Georg Tintner's Bruckner cycle played a
key role in getting Naxos taken seriously as a record label, rather than as a producer
of low-price CDs. Naxos have recently re-released the entire cycle in an
attractive 12-disc box and at a super-bargain price. The cycle was originally
released in 2002 in Naxos’s White Box series, but has been hard to obtain for
some time, and so this is a welcome reissue.
The box contains a very useful booklet
with 32 pages of notes by Tintner himself, including an analysis of each
symphony, a chronology that contextualizes the symphonies, and a discussion of
Tintner’s often idiosyncratic choice of editions. Disc 12 in the set is lecture
that Tintner gave to the National Youth Orchestra of Canada, including a
detailed analysis at the piano of the slow movement of the Seventh.
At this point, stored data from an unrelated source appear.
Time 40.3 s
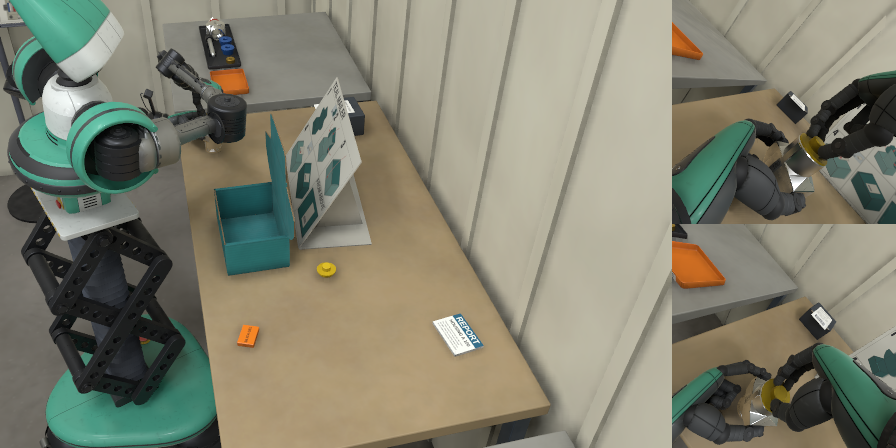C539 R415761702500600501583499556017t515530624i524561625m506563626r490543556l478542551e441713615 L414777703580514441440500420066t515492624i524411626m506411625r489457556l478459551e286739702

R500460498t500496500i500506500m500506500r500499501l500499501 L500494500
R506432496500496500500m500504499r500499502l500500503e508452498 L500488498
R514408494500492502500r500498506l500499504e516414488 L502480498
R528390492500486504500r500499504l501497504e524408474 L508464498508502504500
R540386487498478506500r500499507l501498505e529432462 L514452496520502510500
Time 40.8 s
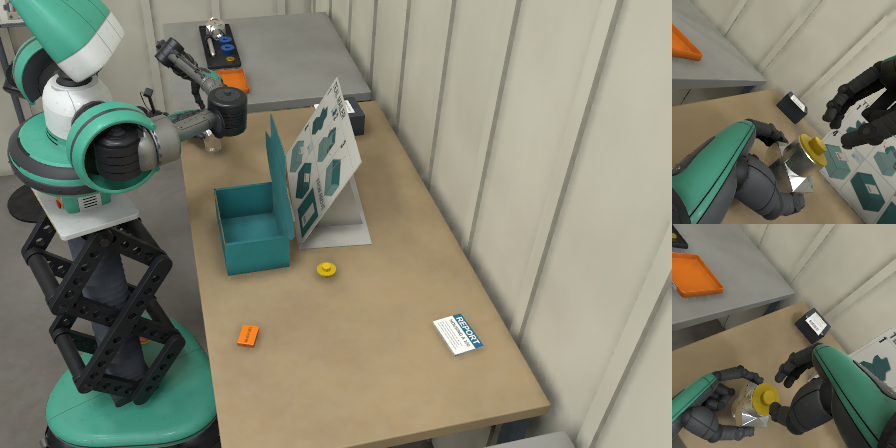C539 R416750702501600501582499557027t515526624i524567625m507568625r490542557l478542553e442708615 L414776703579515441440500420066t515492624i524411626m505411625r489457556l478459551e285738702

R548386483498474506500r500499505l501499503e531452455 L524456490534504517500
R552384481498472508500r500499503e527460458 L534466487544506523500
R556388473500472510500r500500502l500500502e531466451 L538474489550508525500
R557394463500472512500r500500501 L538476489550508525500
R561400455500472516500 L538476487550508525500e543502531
This
lecture was not included in the original White Box issue and is an insightful
and moving account of Tintner’s deep engagement with Bruckner’s music – reminiscent
of the wonderful discussion accompanying Benjamin Zander’s Telarc recording of
the Fifth Symphony with the Philharmonia.
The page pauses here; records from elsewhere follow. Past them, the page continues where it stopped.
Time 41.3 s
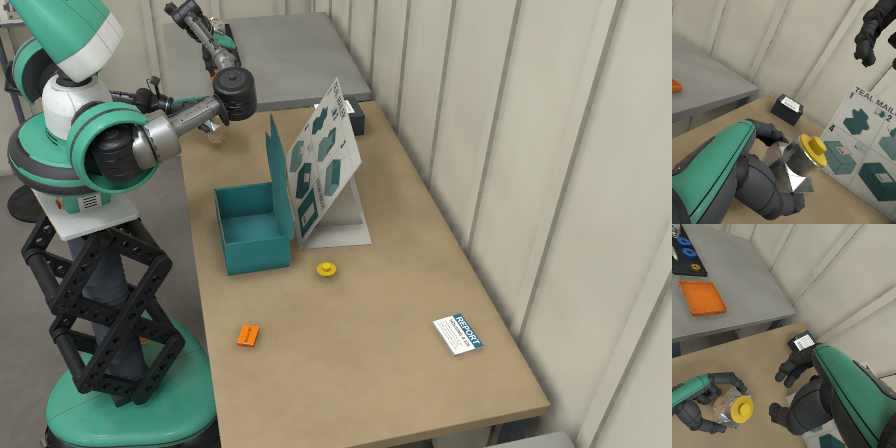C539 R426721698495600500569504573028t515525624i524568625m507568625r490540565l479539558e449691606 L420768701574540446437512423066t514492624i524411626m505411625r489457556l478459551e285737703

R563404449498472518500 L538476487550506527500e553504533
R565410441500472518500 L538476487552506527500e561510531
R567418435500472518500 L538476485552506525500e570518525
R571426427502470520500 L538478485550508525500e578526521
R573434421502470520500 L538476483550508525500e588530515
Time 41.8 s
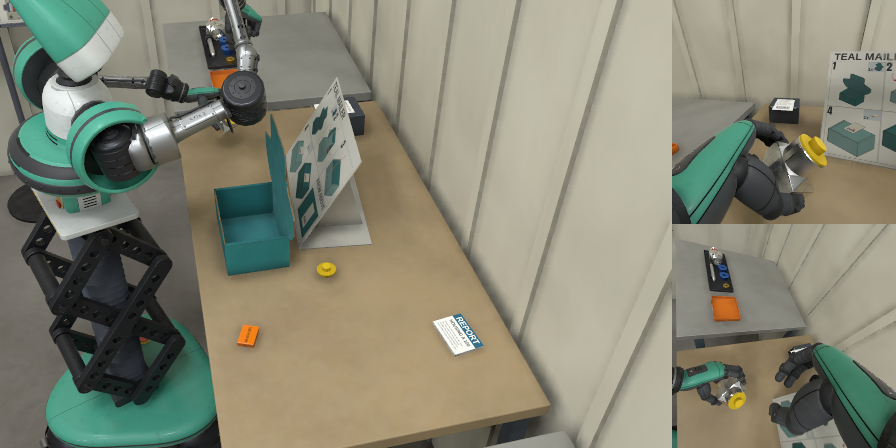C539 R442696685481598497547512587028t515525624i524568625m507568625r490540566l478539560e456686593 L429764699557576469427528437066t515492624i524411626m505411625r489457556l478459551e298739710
Generally speaking, Tintner’s instinct
is to go with Bruckner’s original thoughts. He stresses Bruckner’s deep
insecurity and desire to be performed, stating in the booklet: “although
adversaries did him harm, his friends and admirers hurt him more”. In some
cases it is hard to disagree. For example, he plays the Third Symphony in the
1873 Nowak edition and increasingly many conductors are taking the same view (a
relatively recent example is Norrington with the Southwest German Radio
Symphony). It is a terrific performance. The Second too has been very well
received.
But Tintner can also go spectacularly
wrong, as with the choice of the original, 1887 version of the Eighth, which
ends with a fortissimo climax as opposed to the wonderful an devastating pianissimo
ending of the 1890 version. I’m not sure that Tintner really believes that the
1887 version is musically superior (I hope not!). In the liner notes he makes
the guarded comment that the original version “shows an almost primitive
spontaneity”.
Tintner does not always go with
Bruckner’s original thoughts, though. He is very clear that he considers the1880
version of the Fourth superior to the earlier 1874 and 1878 versions –
although, confusingly, the major difference between the 1878 and 1880 versions
is the replacement of the Volkfest finale
in the 1878 version by a new finale in the 1880 version and the new finale
recapitulates a substantial quantity of thematic material from the original
1874 version. It’s all rather murky!
It may not be a coincidence that the
finest performances (to my ear) in this cycle are those where there is a single
familiar canonical version. The Sixth, Seventh, and Ninth are not reference
performances, but they are all very good indeed, and reveal Tintner’s
characteristic strengths as a Bruckner conductor. His performances are well
articulated. They clearly bring out the structure of the music without any
tendency to grandiloquence. For that reason in many ways Tintner offers an
excellent entrée to Bruckner for non-Brucknerians. For dedicated Brucknerians,
on the other hand, this set not only has some very fine performances, but also offers
a rare opportunity to traverse the symphonies more or less as Bruckner
originally conceived of them.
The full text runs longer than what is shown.